Już od pierwszego roku studiów starałem się łączyć naukę z pracą. Na początku były to praktyki oraz typowe dla studentów prace sezonowe - w okresie wakacji lub na część etatu. Dzięki tym doświadczeniom bardzo wcześnie zrozumiałem jaka jest różnica między praktyką a teorią, rozpoznałem czego poszukują pracodawcy, nauczyłem się bardziej świadomie wybierać kolejne przedmioty oraz jak maksymalnie korzystać z wiedzy jaką zdobywałem w kolejnych latach edukacji. Najcenniejsze lekcje tego okresu, z której korzystam do teraz były doświadczenia w pracy z ludźmi - obsługa klienta, prowadzenie rozmów telefonicznych, czy negocjacji.
Co może Pan powiedzieć o współczesnych studentach? Jakie widzi Pan różnice pomiędzy współczesnymi studentami a pokoleniem studentów, do którego Pan należał?
Cały czas traktuje siebie jako współczesnego studenta. Myślę, że teraz edukacja jest znacznie łatwiejsza - studenci mają lepszy dostęp do wiedzy i materiałów z całego świata. Brak dostępu do internetu, może wydawać się czymś archaicznym, ale jeszcze 15 lat temu jego popularność, funkcjonalność jak i treści tam zawarte były znacznie skromniejsze. Pamiętam jakim wydatkiem, ale jednocześnie jak wielką satysfakcją i inspiracją były dla mnie pierwsze książki z zakresu HR, jakie przywiozłem Wielkiej Brytanii, które można było dostać tylko w kilku księgarniach. Myślę że, bariery i wyzwania jakie pokonywaliśmy w czasach w których ja studiowałem, uczyły nas przedsiębiorczości. Teraz studenci mają inne problemy i zdobywają inne kompetencje, bardziej adekwatne do współczesnych wyzwań - uczą się e-przedsiębiorczości.
Jakich rad można udzielić młodym ludziom, którzy chcą związać się z HR lub stawiają pierwsze kroki w tej branży? Co zrobić, aby osiągnąć sukces?

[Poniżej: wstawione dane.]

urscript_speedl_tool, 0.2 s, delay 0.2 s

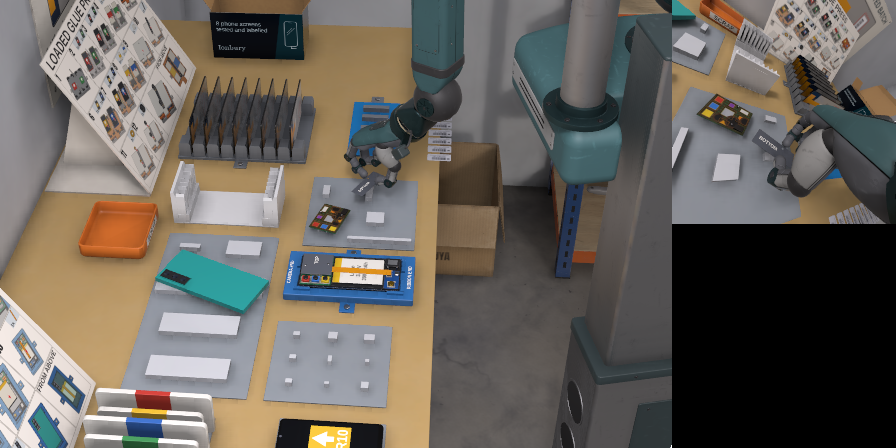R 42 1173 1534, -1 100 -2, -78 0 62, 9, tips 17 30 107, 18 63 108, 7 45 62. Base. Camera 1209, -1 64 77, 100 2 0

Przedsiębiorstwo to miejsce, w którym następuje konwersja pracy ludzi w konkretne rezultaty - ludzie robią biznes. Praca w HR to szczególne miejsce, gdzie obie perspektywy się spotykają. Osoby planujące pracę w HR powinny rozszerzać wiedzę z zakresu najlepszych praktyk HR, zdobywać umiejętności pracy z ludźmi, ale również rozwijać wiedzę o funkcjonowaniu biznesu. Zachęcam również do rozwijania umiejętności analitycznych. Choć rzadko łączone są z HRem, prędzej czy później przydają się wszystkim HRowcom - nie tylko tym którzy zyskują ekspertyzę w obszarze wynagrodzeń i benefitów.
Czy jest w Pana życiu zawodowym osoba, którą stawia sobie Pan za wzór? Kto był dla Pana autorytetem, gdy rozpoczynał Pan swoją karierę zawodową?
Staram się inspirować i uczyć od wszystkich osób, z którymi mam kontakt. Pierwszą osobą, którą obserwowałem jak pracuje i od której sporo się nauczyłem jest mój Tato, który jest menedżerem z dużym stażem i do dziś jego doświadczenia są adekwatne do problemów, przed jakimi sam staje. Muszę powiedzieć, że miałem również szczęście do szefów, ponieważ od każdego z nich mogłem się wiele nauczyć - zarówno merytorycznie jak i menedżersko. Cieszę się, że w swojej karierze miałem i mam możliwość spotykać się z ludźmi, którzy podobnie jak ja pasjonują się tym co robią i chętnie dzielą się swoimi doświadczeniami.